Saturday, May 3, 2008

Coffee and Wine


Well we've just begun the last class of the year - BBOD - Biological Basis of Disease, where we start on the molecular and cellular level to look at pathology. This will be the bridge to next year, where we will return to each system in the body, but from a pathological perspective; ie. what can go wrong, and what we as allopathic physicians have to offer in an effort to help the body heal.

The first two weeks of the class were focused on the process of cellular and tissue inflammation, and what it looks like under the microscope (yup, we went back to the lab in the deep basement of the school), and then, oh so joyfully, we focused on cancer physiology. To spend every day learning about the mechanisms of cancer, and then to spend two hours looking at cancer cells under the microscope has taught me two things. One, I do not want to be a pathologist, and two, every choice I make in my life has the potential to steer my cells into the direction of malignancy.

So the coffee I drink in an attempt to keep me awake erodes the lining of my stomach, increases the amount of acid in my stomach, which can cause the cells of my esophagus to change in an effort to be protected from the powerful acids that sometimes gush up into my esophagus. Yikes.... then there's the other side - the glass of red wine I enjoy at night (it's good for my heart right?), not only adds to the acid in my stomach, but may (if I stray too far from one drink, which has happened maybe once or twice), add insult to my liver cells, which also have the potential to proliferate, mutate, and transform into renegade cells. So I should cut out the coffee and alcohol right? Duh, you might think.

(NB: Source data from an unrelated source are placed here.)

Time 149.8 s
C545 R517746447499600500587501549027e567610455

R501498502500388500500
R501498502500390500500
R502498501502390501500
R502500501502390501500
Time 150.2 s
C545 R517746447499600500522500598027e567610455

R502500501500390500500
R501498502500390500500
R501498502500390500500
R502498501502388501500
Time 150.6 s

Then there's all the other carcinogens in my environment - the BPA in the plastic of my water bottle, the benzene from the tail pipe of my car, the pesticides on my vegetables (the ones I can't afford to buy organic anyway), not to mention all the other pollutants I am subjected to on a daily basis. No, I am not one of those medical-school-student-turned-hypochondriacs; I am not worried that I have every disease that we are beginning to study. I am not worried that I have cancer. I am just so aware now, in every moment, that my body is fighting a huge onslaught of harmful chemicals, and that I do have some control, at least over some things.

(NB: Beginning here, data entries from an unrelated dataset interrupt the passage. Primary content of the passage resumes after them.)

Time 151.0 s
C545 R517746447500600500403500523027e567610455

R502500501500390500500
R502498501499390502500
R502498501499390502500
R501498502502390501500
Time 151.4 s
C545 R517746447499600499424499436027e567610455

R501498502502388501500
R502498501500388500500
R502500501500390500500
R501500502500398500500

Well, that's the theory anyway. I have my not-so good days and my bad days. I wake up thinking, I am NOT going to have any coffee today....and then I start to fall asleep in the afternoon while trying to catch up on the studies from the day before. I then have a wonderful cup of coffee, one that keeps my eyes open on the page in front of me, the stark text that explains how my immune system responds to toxins in my body. Thankfully, my body is still on my side, and continues to thrive day after day, so that I can continue to soak up all this knowledge. Go body go! I'm about to finish round one, and there's 7 more rounds to go. (7 more years until I can hang up my doctor sign on the door). When that day comes, I won't need coffee, and by then, I will have earned a good long nap. In the meantime I will enjoy my cup of coffee and glass of wine, when I just can't get by without them, and I'll trust my body to do the rest.